Crawler for NMDC networks
What is the meaning of a crawler in a file sharing network? Very simple for me. Something that collects all the files that are shared by clients on that dc network. But collecting all the shared files is a huge task. So, I reduced my task to just collecting metadata and organising that information. Metadata about shared files in a dc network is nothing but the file lists that the client softwares create. The main point of crawling is for stats.
<?xml version="1.0" encoding="utf-8" standalone="yes"?>
<FileListing Version="1" CID="PQ5QETB5G44DH36XGW7INMWHPH6WDDX5KUGCCIY" Base="/" Generator="DC++ 0.843">
<Directory Name="F:_">
<Directory Name="fimap_alpha_v09">
<Directory Name="config">
<File Name="generic.xml" Size="2235" TTH="6BS6CZ2DQJ6LFZYQCKBC6C5GUHSVLPCCJCTM7BQ"/>
<File Name="perl.xml" Size="1685" TTH="JPHFI42ZEPPT4JM772H2Q4W2PDKKTWA4TAE3NDI"/>
<File Name="php.xml" Size="7835" TTH="S7WKKYRMANXTMEP4HCIKM6VNDVLSQTYD5EZHEBY"/>
</Directory>
<Directory Name="doc">
<File Name="AUTHORS" Size="345" TTH="MJ4TIIXYJZF57ZHNSTECX3OZPVX3CQD7AXHAR2Y"/>
<File Name="LICENSE" Size="17987" TTH="MRQYN544QVRPQIB4ZPYDXYGP6KSBZUI2V2J3HHY"/>
<File Name="THX" Size="2642" TTH="PSCYZ37EZYTONNWROEBIMFXEQ3ZIDUQZUIUK4NA"/>
</Directory>
<Directory Name="xgoogle">
<File Name="__init__.py" Size="1354" TTH="7MGPO5Y5SKPOI3FI2Z4QSJNA3PBSXPLOJBIGWHA"/>
<File Name="browser.py" Size="4543" TTH="DWSYNHG46ROVBFFLBM5MO72IMBKXYVTPZDIROHQ"/>
<File Name="sponsoredlinks.py" Size="7999" TTH="EIG7R35X7DAON6INPYBO5OSLCQELVOOSCE4TYHI"/>
</Directory>
<File Name="crawler.py" Size="5873" TTH="6WVCYHBICDJWFRONNTPKB4FUBG4FU2FVDJGQUFQ"/>
<File Name="fimap.py" Size="32569" TTH="TFWMQYA3OAYTJTXIFDMCBGTNX7RUGVZXBTSOESI"/>
</Directory>
<File Name="Andrew Ng- Deep Learning.mp4" Size="244082418" TTH="ZDRCQLMCUCBAN2MTN3NB3V5FHSERQY3XQNPO6KA"/>
</Directory>
</FileListing>
Since a db is needed to store all the data, I decided to use PostgreSQL. The reason being that I had some experience with it as we use the same in OWTF. Writing SQL queries is a pain for this pet project, so I decided to use SQLAlchemy ORM.
Models
There are only two models for this crawler.
- User
- File
Both are joined by a many to many relationship as same file can be with multiple users and a user will have multiple files.
Configuration
The crawler is here. The db settings are present to the end of the file.
:::python
db_settings["DATABASE_IP"] = "127.0.0.1"
db_settings["DATABASE_PORT"] = "5432"
db_settings["DATABASE_NAME"] = "dcrawl"
db_settings["DATABASE_USER"] = "crawl_bot"
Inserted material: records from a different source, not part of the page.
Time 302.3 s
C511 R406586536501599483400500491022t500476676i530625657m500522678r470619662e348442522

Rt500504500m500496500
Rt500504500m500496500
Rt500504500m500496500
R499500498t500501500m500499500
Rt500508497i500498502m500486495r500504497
db_settings["DATABASE_PASS"] = "crawl_bot"
Usage
-
Get the crawler script, better if you get the whole repo
-
Configure the database settings, i.e create the db role and db if necessary. There is a helper script called db_setup.sh script in the repo
-
Since this was an experimental project, if you wish to listen/crawl a particular hub, you have to edit the crawler. Find the following line and change the ip and port to the desired value.
:::python hub = NMDCClient("10.8.20.21", 4112, db_settings)
-
Now, you are ready. Use one of the following commands
:::bash python2 nmdc.py listen # Will connect to a hub and just be in listen mode i.e will keep printing to screen what it gets python2 nmdc.py collect # Will collect file lists from the users and place the xml files in a folder named file_lists python2 nmdc.py analyse # Will parse the collected files in the file_lists folder and add them to the db with proper relationships with the user
Working
- See the source code :P